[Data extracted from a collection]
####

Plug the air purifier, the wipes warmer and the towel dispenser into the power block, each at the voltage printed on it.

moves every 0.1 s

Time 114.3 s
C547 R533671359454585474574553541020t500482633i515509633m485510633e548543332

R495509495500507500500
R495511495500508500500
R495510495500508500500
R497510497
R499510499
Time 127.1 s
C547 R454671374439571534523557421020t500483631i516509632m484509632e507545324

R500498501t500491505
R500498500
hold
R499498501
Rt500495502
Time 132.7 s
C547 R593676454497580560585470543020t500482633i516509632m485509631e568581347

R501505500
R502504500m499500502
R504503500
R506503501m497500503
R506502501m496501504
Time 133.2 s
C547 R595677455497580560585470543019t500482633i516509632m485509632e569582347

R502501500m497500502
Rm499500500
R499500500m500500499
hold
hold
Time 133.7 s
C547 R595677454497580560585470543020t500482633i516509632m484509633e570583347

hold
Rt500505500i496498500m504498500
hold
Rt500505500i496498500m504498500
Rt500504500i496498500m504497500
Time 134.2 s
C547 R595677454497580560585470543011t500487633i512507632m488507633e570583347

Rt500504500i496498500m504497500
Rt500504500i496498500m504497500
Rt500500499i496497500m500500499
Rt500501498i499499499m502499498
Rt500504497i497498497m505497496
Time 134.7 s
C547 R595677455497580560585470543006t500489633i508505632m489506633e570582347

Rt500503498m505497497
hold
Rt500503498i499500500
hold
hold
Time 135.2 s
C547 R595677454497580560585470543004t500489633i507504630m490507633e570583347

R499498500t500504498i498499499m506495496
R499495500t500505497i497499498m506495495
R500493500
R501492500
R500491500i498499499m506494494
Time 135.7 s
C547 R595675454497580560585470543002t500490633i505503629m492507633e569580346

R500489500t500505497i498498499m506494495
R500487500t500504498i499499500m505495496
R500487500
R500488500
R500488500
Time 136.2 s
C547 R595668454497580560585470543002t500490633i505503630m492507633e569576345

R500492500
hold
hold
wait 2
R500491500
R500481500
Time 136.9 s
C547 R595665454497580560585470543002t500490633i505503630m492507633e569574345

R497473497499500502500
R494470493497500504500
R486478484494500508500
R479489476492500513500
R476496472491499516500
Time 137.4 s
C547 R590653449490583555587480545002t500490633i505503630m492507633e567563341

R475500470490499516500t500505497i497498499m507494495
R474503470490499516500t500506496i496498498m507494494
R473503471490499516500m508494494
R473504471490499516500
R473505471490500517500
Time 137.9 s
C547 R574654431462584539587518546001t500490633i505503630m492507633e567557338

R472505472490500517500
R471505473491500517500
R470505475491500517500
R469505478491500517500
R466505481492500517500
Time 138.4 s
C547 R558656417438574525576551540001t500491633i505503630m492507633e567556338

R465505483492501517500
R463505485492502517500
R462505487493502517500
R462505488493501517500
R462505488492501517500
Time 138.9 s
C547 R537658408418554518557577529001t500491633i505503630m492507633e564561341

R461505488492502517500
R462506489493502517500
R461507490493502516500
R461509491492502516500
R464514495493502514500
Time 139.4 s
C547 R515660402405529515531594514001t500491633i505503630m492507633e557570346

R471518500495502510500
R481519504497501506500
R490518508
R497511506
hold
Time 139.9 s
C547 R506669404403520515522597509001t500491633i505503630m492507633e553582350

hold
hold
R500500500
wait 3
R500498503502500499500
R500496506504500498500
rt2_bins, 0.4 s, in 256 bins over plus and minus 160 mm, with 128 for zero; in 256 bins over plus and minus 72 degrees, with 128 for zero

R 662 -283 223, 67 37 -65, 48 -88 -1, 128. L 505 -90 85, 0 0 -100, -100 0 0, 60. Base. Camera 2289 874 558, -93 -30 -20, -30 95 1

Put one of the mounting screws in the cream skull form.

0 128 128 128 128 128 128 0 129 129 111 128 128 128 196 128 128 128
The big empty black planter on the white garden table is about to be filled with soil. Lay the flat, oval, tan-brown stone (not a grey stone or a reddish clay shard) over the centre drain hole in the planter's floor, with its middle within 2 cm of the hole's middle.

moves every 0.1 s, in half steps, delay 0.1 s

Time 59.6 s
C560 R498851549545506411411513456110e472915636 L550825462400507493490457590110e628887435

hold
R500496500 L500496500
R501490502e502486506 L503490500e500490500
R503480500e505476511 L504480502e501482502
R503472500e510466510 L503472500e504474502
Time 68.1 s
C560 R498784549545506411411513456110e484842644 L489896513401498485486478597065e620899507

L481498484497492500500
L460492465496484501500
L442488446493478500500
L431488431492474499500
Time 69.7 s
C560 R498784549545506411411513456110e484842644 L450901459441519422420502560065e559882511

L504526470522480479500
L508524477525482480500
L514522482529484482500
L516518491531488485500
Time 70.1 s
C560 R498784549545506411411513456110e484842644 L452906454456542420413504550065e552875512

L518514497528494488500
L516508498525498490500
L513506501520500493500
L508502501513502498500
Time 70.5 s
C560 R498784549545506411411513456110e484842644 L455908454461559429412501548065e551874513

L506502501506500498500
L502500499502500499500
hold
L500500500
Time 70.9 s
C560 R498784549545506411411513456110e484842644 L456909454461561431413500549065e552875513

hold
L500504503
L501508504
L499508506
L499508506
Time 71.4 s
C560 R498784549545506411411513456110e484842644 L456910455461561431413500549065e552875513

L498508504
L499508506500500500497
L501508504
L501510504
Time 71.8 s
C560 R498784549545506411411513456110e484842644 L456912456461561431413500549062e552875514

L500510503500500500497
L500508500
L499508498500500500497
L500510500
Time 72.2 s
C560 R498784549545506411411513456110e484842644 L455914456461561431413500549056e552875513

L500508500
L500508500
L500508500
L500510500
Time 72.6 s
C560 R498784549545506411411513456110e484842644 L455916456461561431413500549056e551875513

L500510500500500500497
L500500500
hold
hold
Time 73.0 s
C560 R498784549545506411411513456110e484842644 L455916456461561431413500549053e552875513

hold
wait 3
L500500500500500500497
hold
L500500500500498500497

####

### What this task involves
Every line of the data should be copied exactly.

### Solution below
Plug the air purifier, the wipes warmer and the towel dispenser into the power block, each at the voltage printed on it.

moves every 0.1 s

Time 114.3 s
C547 R533671359454585474574553541020t500482633i515509633m485510633e548543332

R495509495500507500500
R495511495500508500500
R495510495500508500500
R497510497
R499510499
Time 127.1 s
C547 R454671374439571534523557421020t500483631i516509632m484509632e507545324

R500498501t500491505
R500498500
hold
R499498501
Rt500495502
Time 132.7 s
C547 R593676454497580560585470543020t500482633i516509632m485509631e568581347

R501505500
R502504500m499500502
R504503500
R506503501m497500503
R506502501m496501504
Time 133.2 s
C547 R595677455497580560585470543019t500482633i516509632m485509632e569582347

R502501500m497500502
Rm499500500
R499500500m500500499
hold
hold
Time 133.7 s
C547 R595677454497580560585470543020t500482633i516509632m484509633e570583347

hold
Rt500505500i496498500m504498500
hold
Rt500505500i496498500m504498500
Rt500504500i496498500m504497500
Time 134.2 s
C547 R595677454497580560585470543011t500487633i512507632m488507633e570583347

Rt500504500i496498500m504497500
Rt500504500i496498500m504497500
Rt500500499i496497500m500500499
Rt500501498i499499499m502499498
Rt500504497i497498497m505497496
Time 134.7 s
C547 R595677455497580560585470543006t500489633i508505632m489506633e570582347

Rt500503498m505497497
hold
Rt500503498i499500500
hold
hold
Time 135.2 s
C547 R595677454497580560585470543004t500489633i507504630m490507633e570583347

R499498500t500504498i498499499m506495496
R499495500t500505497i497499498m506495495
R500493500
R501492500
R500491500i498499499m506494494
Time 135.7 s
C547 R595675454497580560585470543002t500490633i505503629m492507633e569580346

R500489500t500505497i498498499m506494495
R500487500t500504498i499499500m505495496
R500487500
R500488500
R500488500
Time 136.2 s
C547 R595668454497580560585470543002t500490633i505503630m492507633e569576345

R500492500
hold
hold
wait 2
R500491500
R500481500
Time 136.9 s
C547 R595665454497580560585470543002t500490633i505503630m492507633e569574345

R497473497499500502500
R494470493497500504500
R486478484494500508500
R479489476492500513500
R476496472491499516500
Time 137.4 s
C547 R590653449490583555587480545002t500490633i505503630m492507633e567563341

R475500470490499516500t500505497i497498499m507494495
R474503470490499516500t500506496i496498498m507494494
R473503471490499516500m508494494
R473504471490499516500
R473505471490500517500
Time 137.9 s
C547 R574654431462584539587518546001t500490633i505503630m492507633e567557338

R472505472490500517500
R471505473491500517500
R470505475491500517500
R469505478491500517500
R466505481492500517500
Time 138.4 s
C547 R558656417438574525576551540001t500491633i505503630m492507633e567556338

R465505483492501517500
R463505485492502517500
R462505487493502517500
R462505488493501517500
R462505488492501517500
Time 138.9 s
C547 R537658408418554518557577529001t500491633i505503630m492507633e564561341

R461505488492502517500
R462506489493502517500
R461507490493502516500
R461509491492502516500
R464514495493502514500
Time 139.4 s
C547 R515660402405529515531594514001t500491633i505503630m492507633e557570346

R471518500495502510500
R481519504497501506500
R490518508
R497511506
hold
Time 139.9 s
C547 R506669404403520515522597509001t500491633i505503630m492507633e553582350

hold
hold
R500500500
wait 3
R500498503502500499500
R500496506504500498500
rt2_bins, 0.4 s, in 256 bins over plus and minus 160 mm, with 128 for zero; in 256 bins over plus and minus 72 degrees, with 128 for zero

R 662 -283 223, 67 37 -65, 48 -88 -1, 128. L 505 -90 85, 0 0 -100, -100 0 0, 60. Base. Camera 2289 874 558, -93 -30 -20, -30 95 1

Put one of the mounting screws in the cream skull form.

0 128 128 128 128 128 128 0 129 129 111 128 128 128 196 128 128 128
The big empty black planter on the white garden table is about to be filled with soil. Lay the flat, oval, tan-brown stone (not a grey stone or a reddish clay shard) over the centre drain hole in the planter's floor, with its middle within 2 cm of the hole's middle.

moves every 0.1 s, in half steps, delay 0.1 s

Time 59.6 s
C560 R498851549545506411411513456110e472915636 L550825462400507493490457590110e628887435

hold
R500496500 L500496500
R501490502e502486506 L503490500e500490500
R503480500e505476511 L504480502e501482502
R503472500e510466510 L503472500e504474502
Time 68.1 s
C560 R498784549545506411411513456110e484842644 L489896513401498485486478597065e620899507

L481498484497492500500
L460492465496484501500
L442488446493478500500
L431488431492474499500
Time 69.7 s
C560 R498784549545506411411513456110e484842644 L450901459441519422420502560065e559882511

L504526470522480479500
L508524477525482480500
L514522482529484482500
L516518491531488485500
Time 70.1 s
C560 R498784549545506411411513456110e484842644 L452906454456542420413504550065e552875512

L518514497528494488500
L516508498525498490500
L513506501520500493500
L508502501513502498500
Time 70.5 s
C560 R498784549545506411411513456110e484842644 L455908454461559429412501548065e551874513

L506502501506500498500
L502500499502500499500
hold
L500500500
Time 70.9 s
C560 R498784549545506411411513456110e484842644 L456909454461561431413500549065e552875513

hold
L500504503
L501508504
L499508506
L499508506
Time 71.4 s
C560 R498784549545506411411513456110e484842644 L456910455461561431413500549065e552875513

L498508504
L499508506500500500497
L501508504
L501510504
Time 71.8 s
C560 R498784549545506411411513456110e484842644 L456912456461561431413500549062e552875514

L500510503500500500497
L500508500
L499508498500500500497
L500510500
Time 72.2 s
C560 R498784549545506411411513456110e484842644 L455914456461561431413500549056e552875513

L500508500
L500508500
L500508500
L500510500
Time 72.6 s
C560 R498784549545506411411513456110e484842644 L455916456461561431413500549056e551875513

L500510500500500500497
L500500500
hold
hold
Time 73.0 s
C560 R498784549545506411411513456110e484842644 L455916456461561431413500549053e552875513

hold
wait 3
L500500500500500500497
hold
L500500500500498500497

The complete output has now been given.